Our paper is organized as follows. In Section 2, we introduce the data that we are working on, focusing on how they have been produced and extracted from the vehicle and the workflow leading to anomaly detection. In Section 3, we describe in detail the addressed issue and the three state-of-the-art models and architectures we used, including the entire process of unsupervised anomaly detection. In Section 4, we specify the performance metrics we used to evaluate our models and the qualitative results we obtained from the aforementioned data. In this section, we also introduce and evaluate a method for finding variables that are the most correlated with the abnormal labels. In the last section, we discuss the overall work presented in this paper in terms of opportunities and limitations, focusing on our main contributions. We then introduce possible future work that could enhance our models based on our findings.

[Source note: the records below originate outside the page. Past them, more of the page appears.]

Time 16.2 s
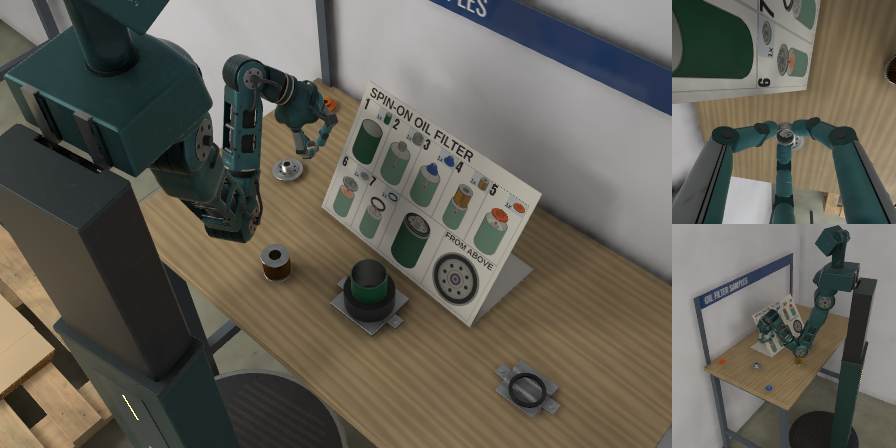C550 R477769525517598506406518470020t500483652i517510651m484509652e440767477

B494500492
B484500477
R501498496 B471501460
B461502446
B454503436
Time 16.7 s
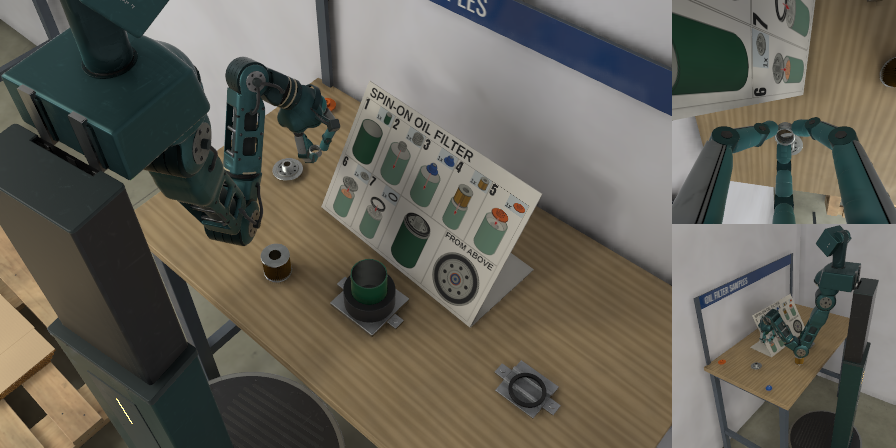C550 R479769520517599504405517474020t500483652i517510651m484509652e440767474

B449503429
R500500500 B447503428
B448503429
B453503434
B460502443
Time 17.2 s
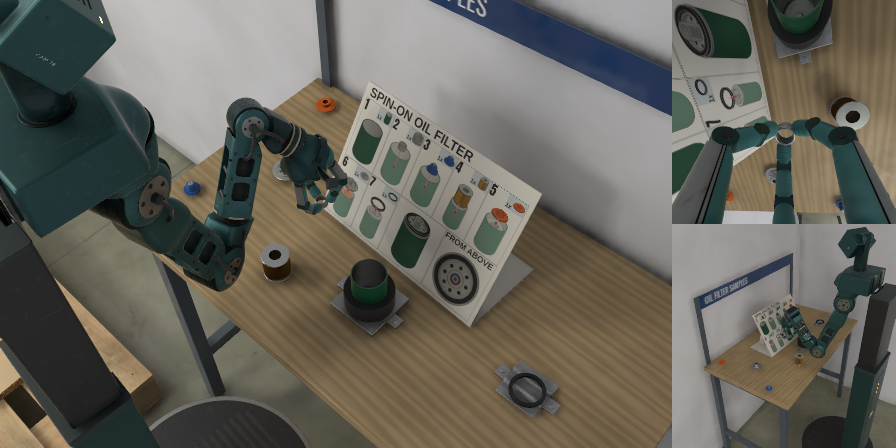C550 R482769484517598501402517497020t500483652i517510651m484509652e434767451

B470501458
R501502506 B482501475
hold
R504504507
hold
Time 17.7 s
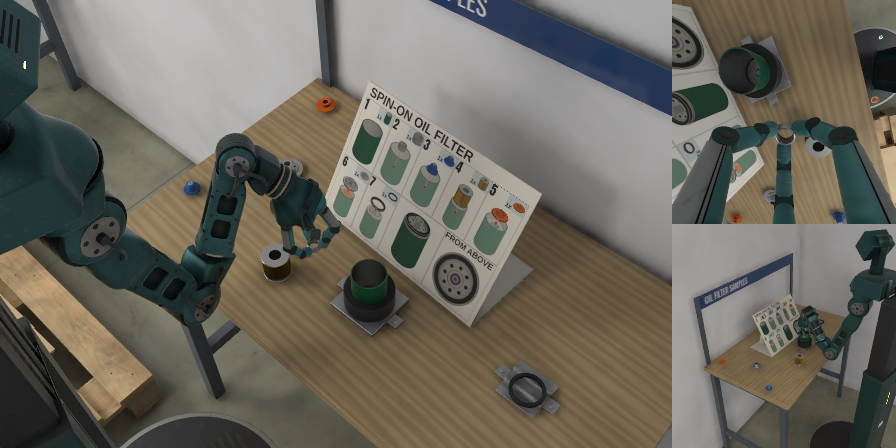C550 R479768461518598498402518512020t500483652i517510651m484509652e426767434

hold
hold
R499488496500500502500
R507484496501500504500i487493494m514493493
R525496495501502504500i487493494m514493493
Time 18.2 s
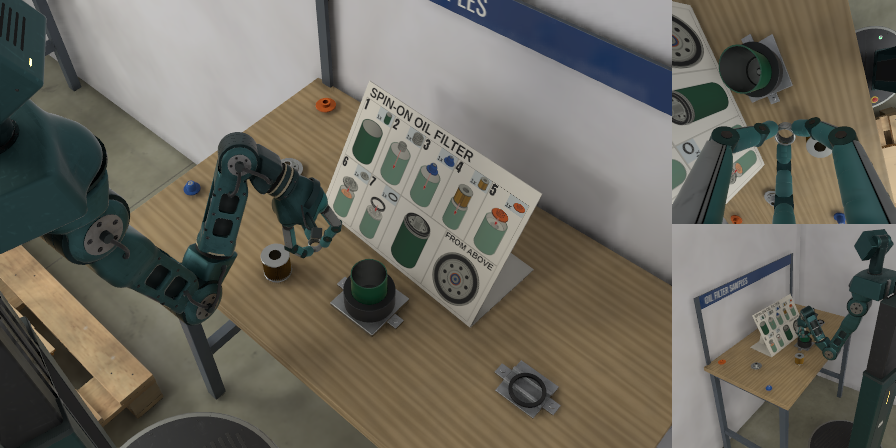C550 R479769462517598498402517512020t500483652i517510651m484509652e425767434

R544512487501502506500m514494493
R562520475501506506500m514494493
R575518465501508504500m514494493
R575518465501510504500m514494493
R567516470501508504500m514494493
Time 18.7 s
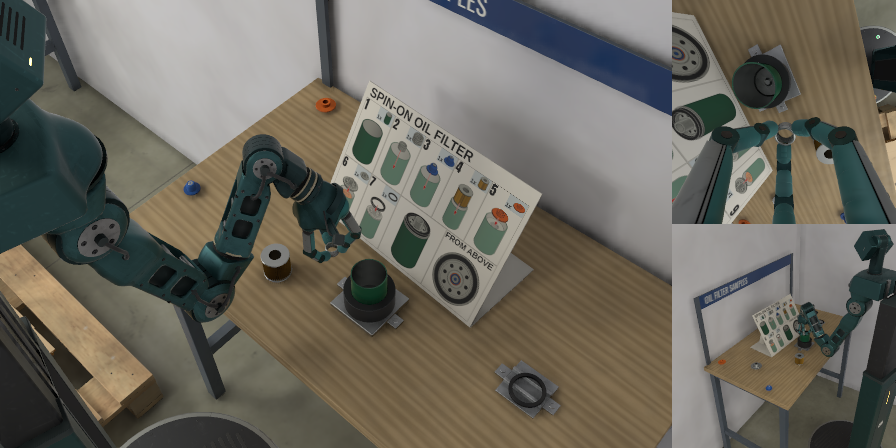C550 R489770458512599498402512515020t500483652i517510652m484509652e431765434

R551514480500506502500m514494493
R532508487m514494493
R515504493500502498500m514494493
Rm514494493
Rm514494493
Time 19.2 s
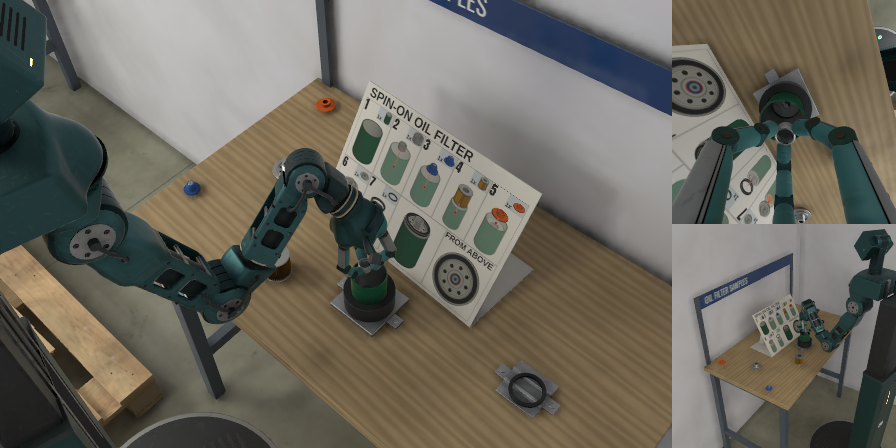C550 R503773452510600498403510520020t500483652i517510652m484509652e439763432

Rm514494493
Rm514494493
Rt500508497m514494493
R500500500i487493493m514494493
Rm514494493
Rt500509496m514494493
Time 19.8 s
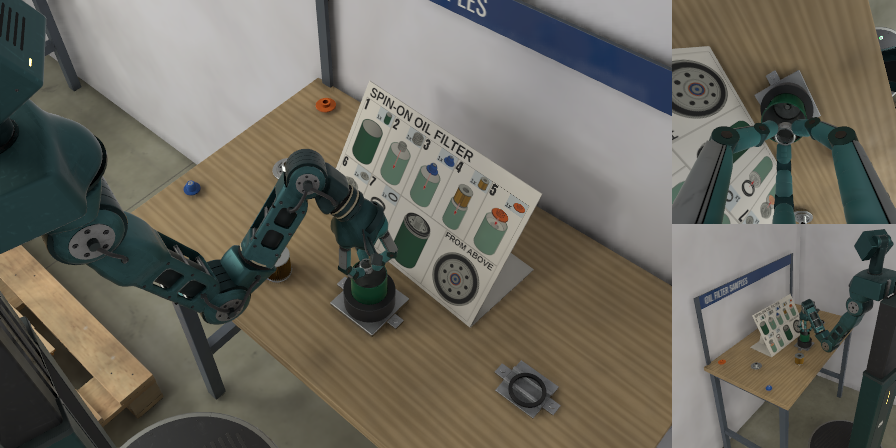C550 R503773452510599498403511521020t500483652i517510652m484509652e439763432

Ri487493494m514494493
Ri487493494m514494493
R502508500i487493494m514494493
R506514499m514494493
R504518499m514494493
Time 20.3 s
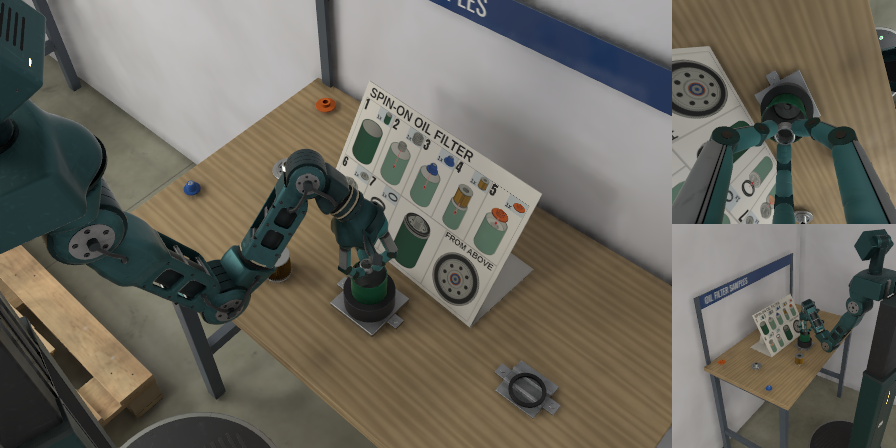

2. Car Time Series Extracted from the CAN Bus

In this section, we present the process of data generation in the car and how it can be exploited for machine learning purposes.

2.1. The Data and the Car

A car is a complex assembly of mechanical and electrical parts. The control and sensing of all of those parts are processed by electric computing units (ECU). ECUs are microcontroller-based units that can receive, process, and send information from and to other ECUs. Specifically, information transits through a controller area network (CAN) bus. For example, one ECU might control the oil temperature while receiving and processing information about the motor rotational speed that has been sent from the ECU managing the motor area. In a modern car, tens of ECUs can process information simultaneously while the car is running. Information transiting through the CAN bus is thus a very good reflection of the car’s global state. In order to extract this information, a spy system can listen to the information transiting on the CAN bus and save it in a structured manner, associating a sample to its variable and timestamp. Then, the resulting data can be sent to a cloud database and into an anomaly detector, as shown in Figure 1.

2.2. Our Dataset

The dataset used in this paper consists of the recordings of 486 variables gathered from an Alpine Renault car during driving tests conducted on circuits. Those tests were conducted over the course of 4 months, resulting in 17 GB of data. The sampling rate of the recordings was 10 Hz. In order to simplify the training and evaluation of the model, we filtered variables with respect to their complexity and retained only the richest ones. As many variables correspond to commands with only one to three discrete values and are rarely triggered, most of the signals show very few variations through time and are therefore poorly informative. Those are the variables which we filtered out. This process resulted in an 85-variable system. As recordings do not have the same temporal length, this dataset can be seen as a set of multivariate time series with different lengths. Finally, we resampled the data to 1 Hz using the average in order to save time on training and testing. This dataset is not public but is necessary in order to apply state-of-the-art anomaly detectors to real case studies. Nevertheless, we have included a comparison of different state-of-the-art models as well as the ones we have chosen in Table 1. These were applied to an open-source benchmark in order to ensure that our method and implementation were valid.

2.3. Labels

The utilized labels consist of 3683 timestamps in which an anomaly linked to the oil pressure was noticed. They were automatically generated following expert rules over five key variables, namely the oil pressure, the oil temperature, the mean effective torque, the engine RPM, and the engine coolant temperature. The abnormality is here defined as problematic oil pressure behavior. It is worth noting that this highly specific abnormal behavior does not cover all possible abnormal behaviors of the car and thus provides a limited evaluation of our unsupervised anomaly detector.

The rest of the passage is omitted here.